Cotton wool plaques (CWPs) are round lesions that lack a central amyloid core. CWPs have been observed in individuals affected by early-onset familial Alzheimer disease (FAD) associated with mutations in the presenilin 1 (PSEN1) gene. Here we present the characterization of the amyloid-β (Aβ) peptides deposited in the brain of an individual affected by FAD carrying the novel missense (V261I) mutation in the PSEN1 gene. Matrix-assisted laser desorption ionization time-of-flight mass spectrometry was used to determine the Aβ peptide species present in the cerebral and cerebellar cortices, in leptomeningeal vessels, and in CWPs isolated by laser microdissection (LMD). Our results indicate that amino-terminally truncated Aβ peptide species ending at residues 42 and 43 are the main Aβ peptides deposited in brain parenchyma and LMD-CWPs in association with the PSEN1 V261I mutation. Full-length Aβ1−42 and Aβ1−43 peptide species were underrepresented.

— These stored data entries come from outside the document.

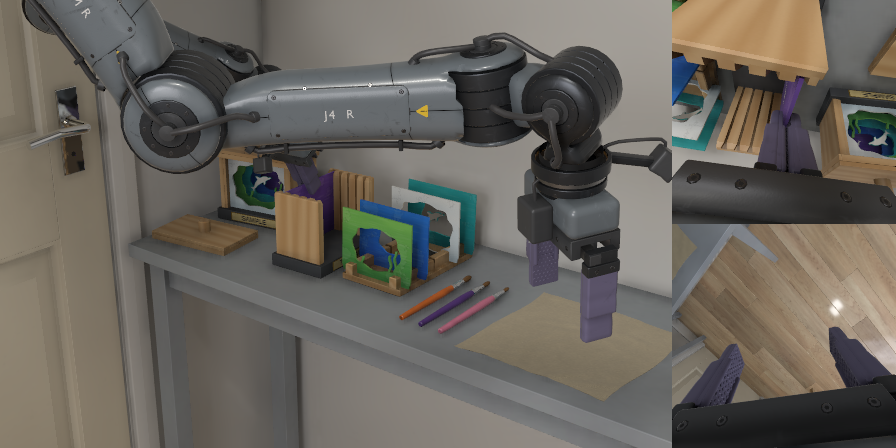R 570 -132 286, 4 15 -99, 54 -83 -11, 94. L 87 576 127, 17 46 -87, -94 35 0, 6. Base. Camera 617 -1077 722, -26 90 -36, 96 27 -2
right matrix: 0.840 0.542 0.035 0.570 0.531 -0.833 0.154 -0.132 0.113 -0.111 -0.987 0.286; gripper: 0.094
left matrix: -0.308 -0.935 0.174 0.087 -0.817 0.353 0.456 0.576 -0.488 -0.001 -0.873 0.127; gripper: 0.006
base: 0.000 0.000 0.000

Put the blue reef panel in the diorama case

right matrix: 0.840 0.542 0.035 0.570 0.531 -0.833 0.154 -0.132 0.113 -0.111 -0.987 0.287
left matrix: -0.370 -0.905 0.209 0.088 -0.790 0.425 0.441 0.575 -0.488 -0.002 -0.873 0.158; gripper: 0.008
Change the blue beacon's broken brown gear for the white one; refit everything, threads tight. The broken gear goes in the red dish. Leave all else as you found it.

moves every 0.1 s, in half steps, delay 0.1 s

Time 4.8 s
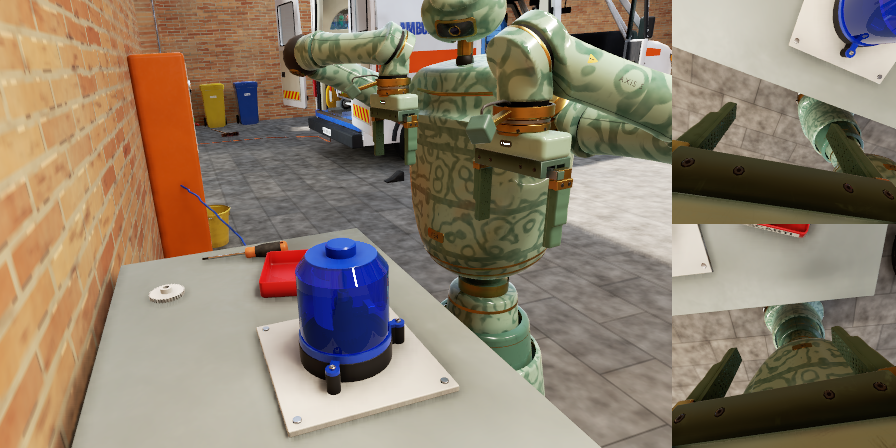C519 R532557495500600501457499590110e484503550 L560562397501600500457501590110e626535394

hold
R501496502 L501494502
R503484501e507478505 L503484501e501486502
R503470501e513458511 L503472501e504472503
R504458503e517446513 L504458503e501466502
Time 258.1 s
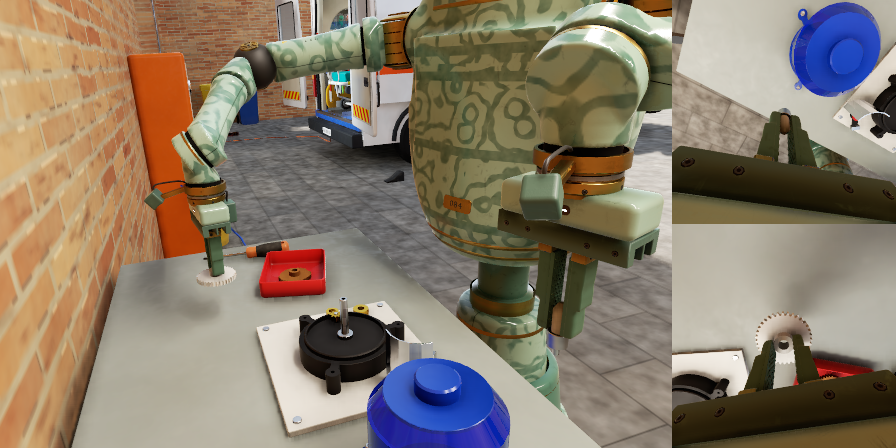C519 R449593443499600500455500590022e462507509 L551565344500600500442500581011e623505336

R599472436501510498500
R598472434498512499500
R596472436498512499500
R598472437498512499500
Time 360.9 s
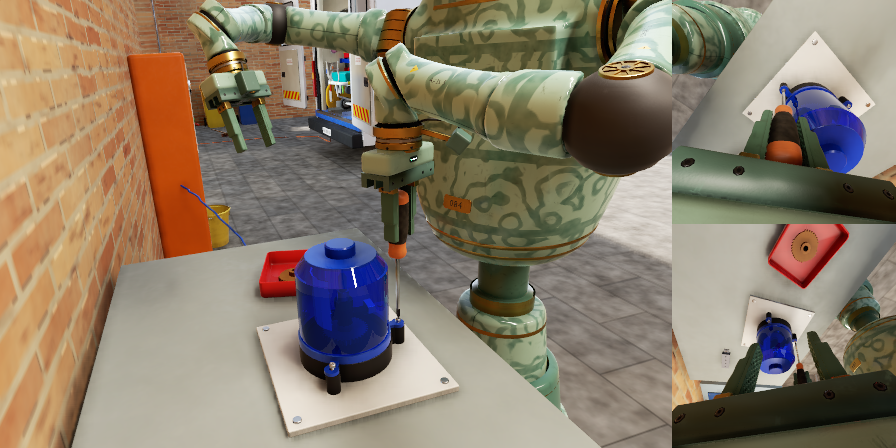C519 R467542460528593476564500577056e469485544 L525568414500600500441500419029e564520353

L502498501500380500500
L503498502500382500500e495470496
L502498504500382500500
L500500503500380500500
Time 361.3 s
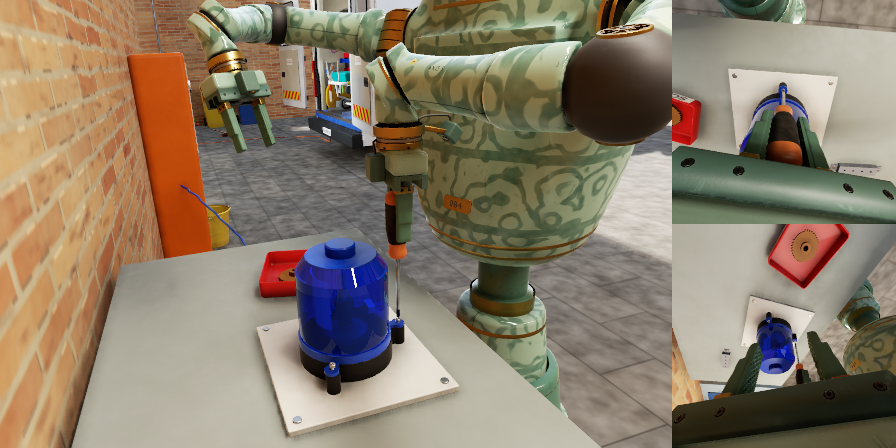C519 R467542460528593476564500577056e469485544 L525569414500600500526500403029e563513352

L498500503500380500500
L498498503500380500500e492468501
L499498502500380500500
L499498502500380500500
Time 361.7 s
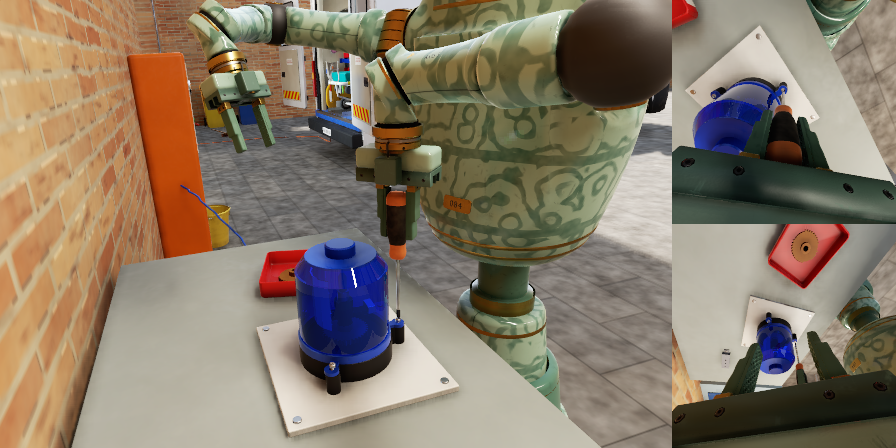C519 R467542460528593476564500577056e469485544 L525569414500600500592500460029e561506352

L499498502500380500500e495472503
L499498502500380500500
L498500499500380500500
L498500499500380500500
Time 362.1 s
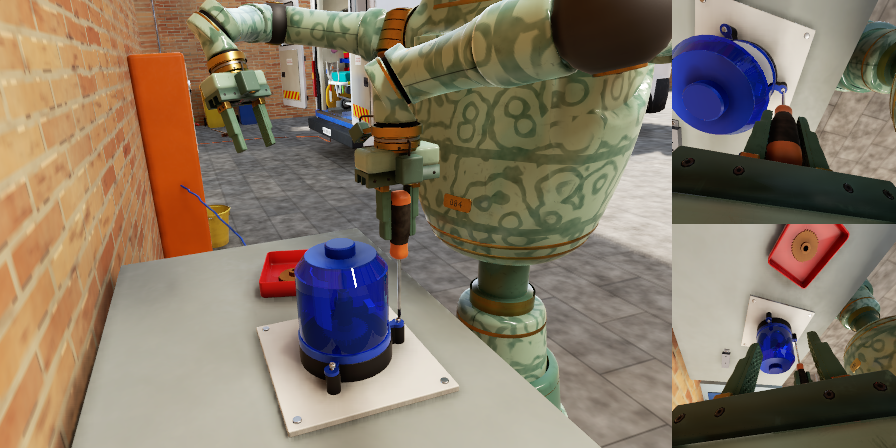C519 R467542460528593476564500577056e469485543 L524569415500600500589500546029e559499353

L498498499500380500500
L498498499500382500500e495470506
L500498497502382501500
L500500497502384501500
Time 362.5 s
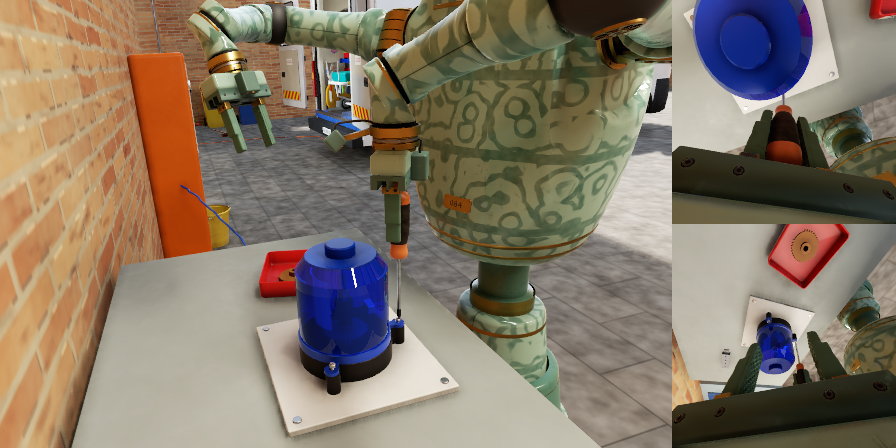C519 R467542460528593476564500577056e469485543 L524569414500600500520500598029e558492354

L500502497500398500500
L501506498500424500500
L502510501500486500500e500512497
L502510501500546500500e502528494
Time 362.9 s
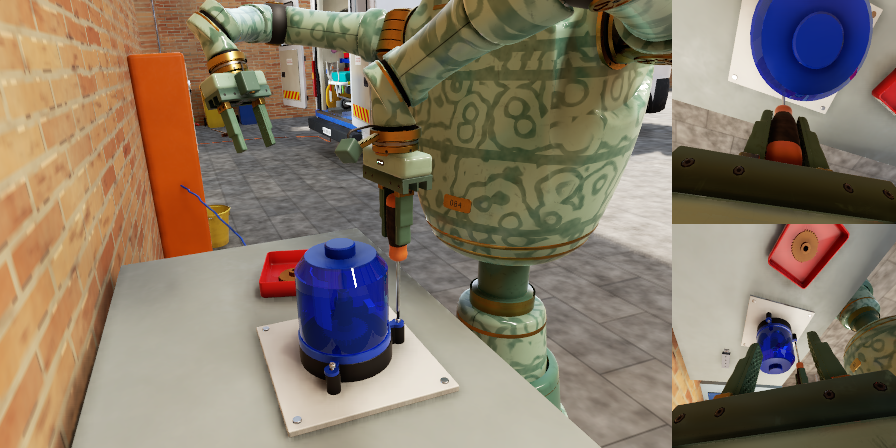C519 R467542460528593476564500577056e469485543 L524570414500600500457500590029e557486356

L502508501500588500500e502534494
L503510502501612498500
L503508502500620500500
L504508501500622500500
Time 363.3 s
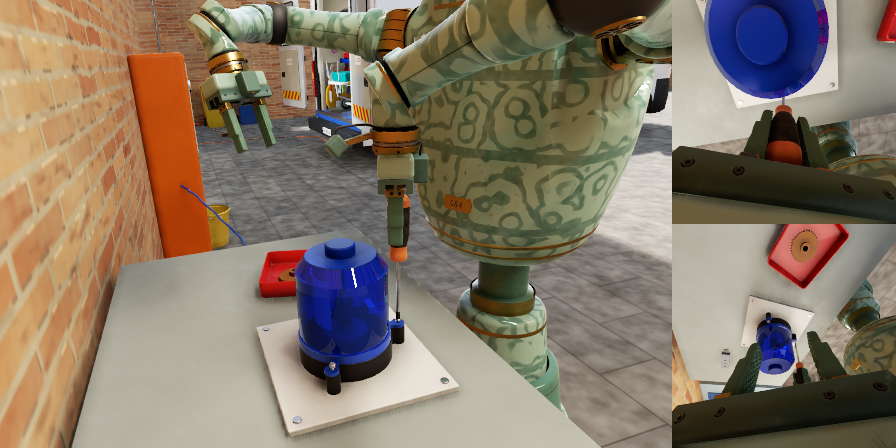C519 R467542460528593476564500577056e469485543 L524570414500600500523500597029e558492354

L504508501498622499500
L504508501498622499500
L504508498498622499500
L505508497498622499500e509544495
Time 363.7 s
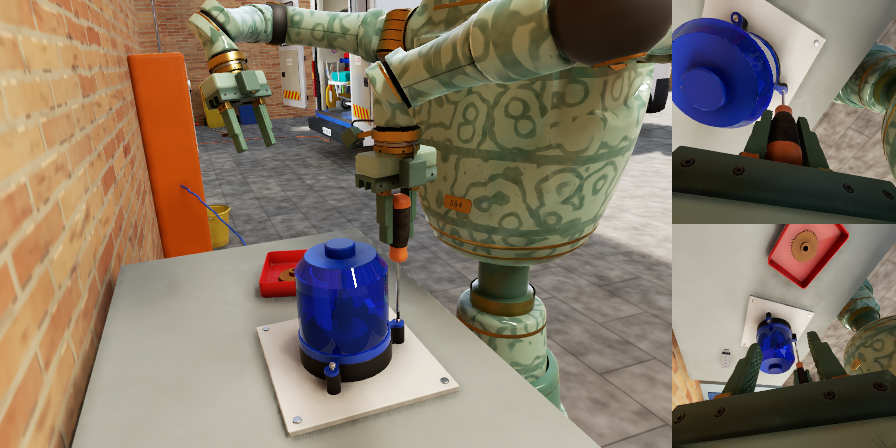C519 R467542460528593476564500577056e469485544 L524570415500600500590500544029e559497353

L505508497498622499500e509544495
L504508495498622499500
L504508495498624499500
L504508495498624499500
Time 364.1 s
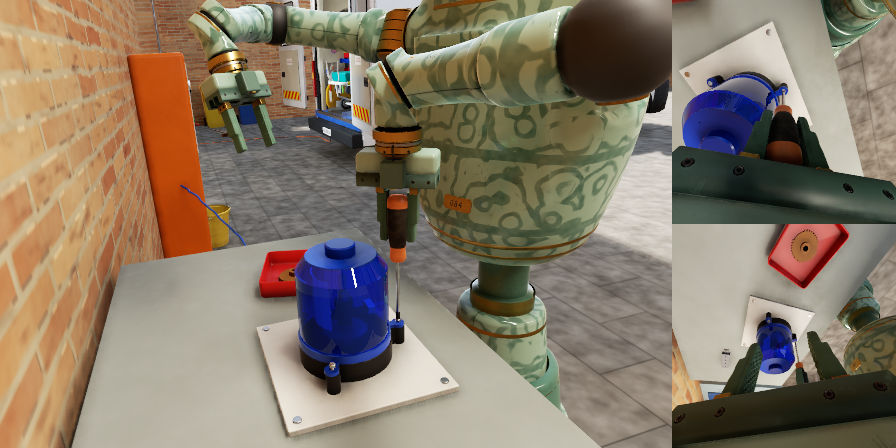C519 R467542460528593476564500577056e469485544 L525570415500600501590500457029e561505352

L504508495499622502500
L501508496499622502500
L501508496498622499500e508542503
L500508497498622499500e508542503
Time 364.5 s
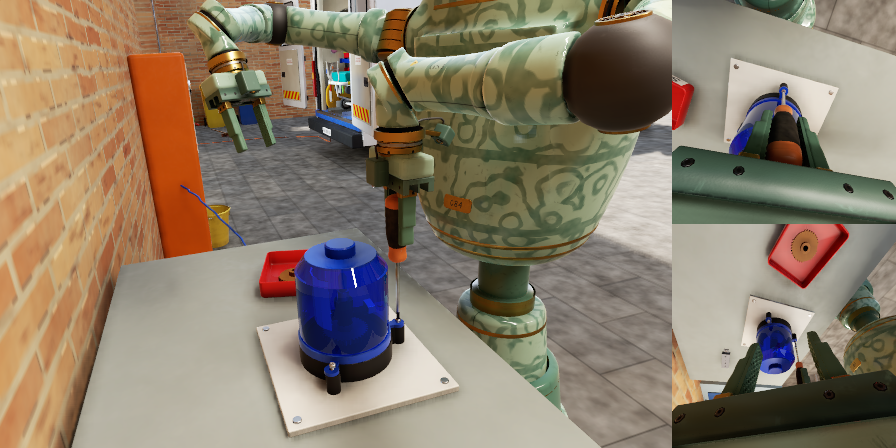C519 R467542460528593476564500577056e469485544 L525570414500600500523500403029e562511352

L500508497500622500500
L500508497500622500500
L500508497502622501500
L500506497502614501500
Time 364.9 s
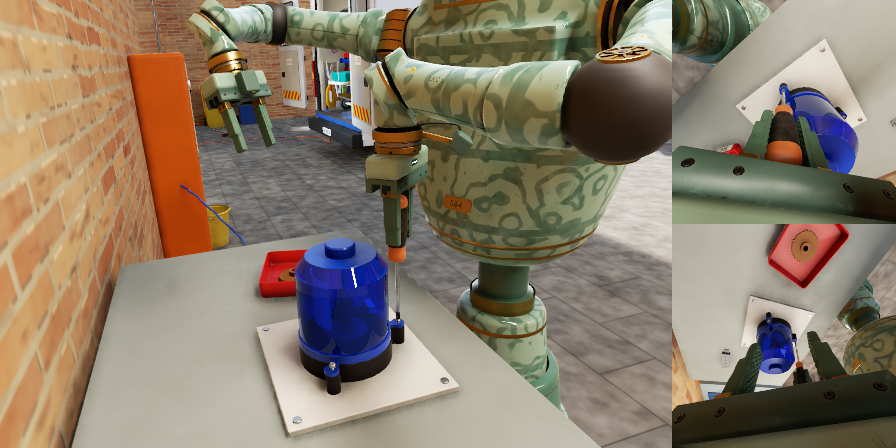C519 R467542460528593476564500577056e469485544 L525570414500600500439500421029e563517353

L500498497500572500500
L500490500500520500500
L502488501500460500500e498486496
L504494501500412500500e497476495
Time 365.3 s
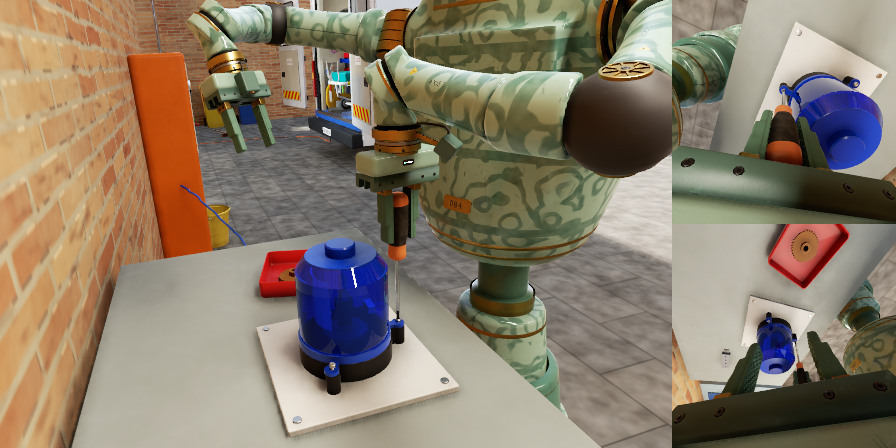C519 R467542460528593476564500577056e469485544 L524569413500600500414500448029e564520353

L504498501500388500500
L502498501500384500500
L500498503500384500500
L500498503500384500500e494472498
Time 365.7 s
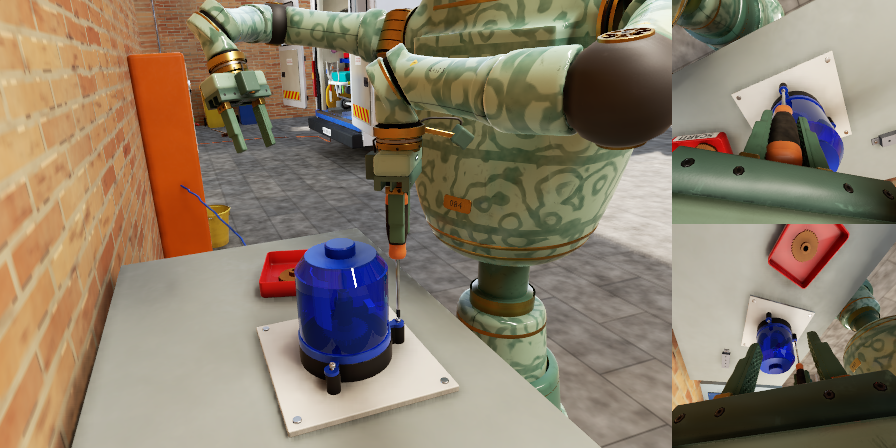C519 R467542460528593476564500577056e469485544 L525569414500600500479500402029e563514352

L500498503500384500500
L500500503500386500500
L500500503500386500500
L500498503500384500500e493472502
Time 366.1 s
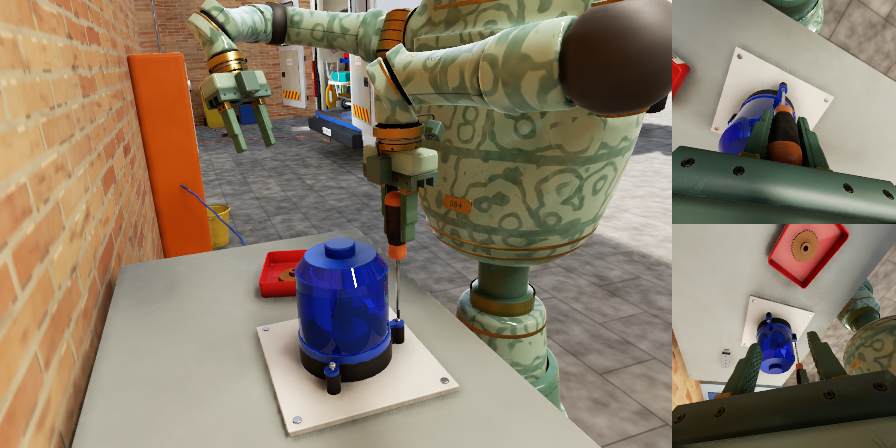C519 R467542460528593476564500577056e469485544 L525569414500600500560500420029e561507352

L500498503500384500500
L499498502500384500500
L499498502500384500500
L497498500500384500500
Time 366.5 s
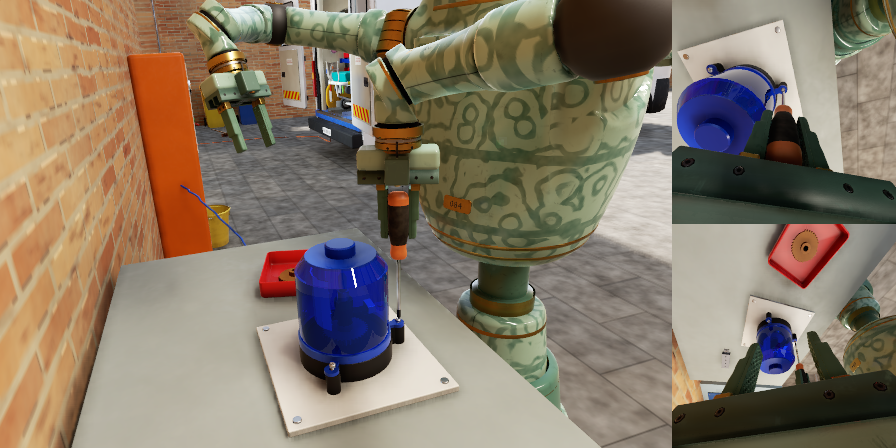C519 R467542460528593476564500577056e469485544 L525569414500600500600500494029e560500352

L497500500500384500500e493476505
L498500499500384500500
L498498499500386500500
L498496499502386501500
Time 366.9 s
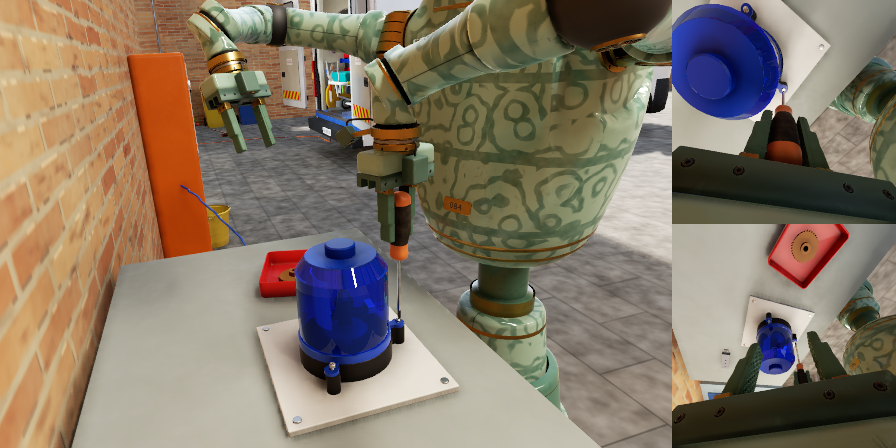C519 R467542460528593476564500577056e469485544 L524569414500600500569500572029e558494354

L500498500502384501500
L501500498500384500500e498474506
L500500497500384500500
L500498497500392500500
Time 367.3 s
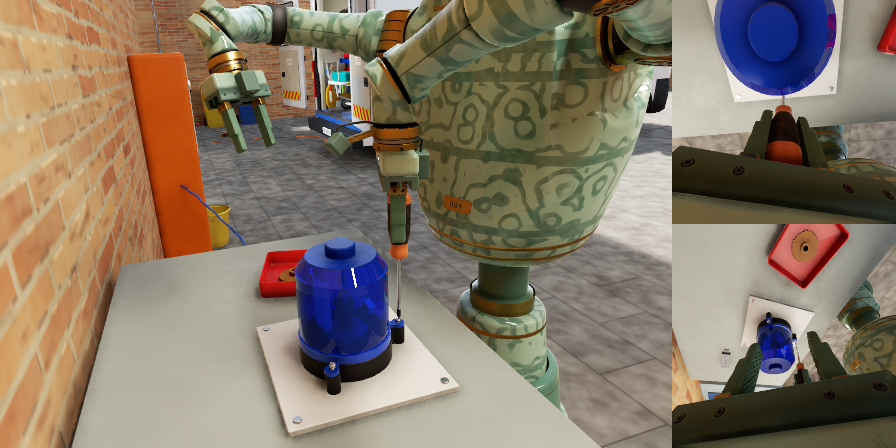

CWPs were not found to be associated with vessels and did not contain Aβ1−40 peptides, the main component of the vascular deposits. Although Aβ deposits were present mostly in the form of CWPs in the cerebral cortex and as diffuse deposits in the cerebellar cortex, a similar array of amino-terminally truncated Aβ peptide species was seen in both cases. The biochemical data support the concept that parenchymal and vascular amyloid deposits are associated with a different array of Aβ peptide species. The generation and parenchymal deposition of highly insoluble amino-terminally truncated Aβ peptides may play an important role in the pathogenesis of AD and must be taken into consideration in developing new diagnostic and therapeutic strategies.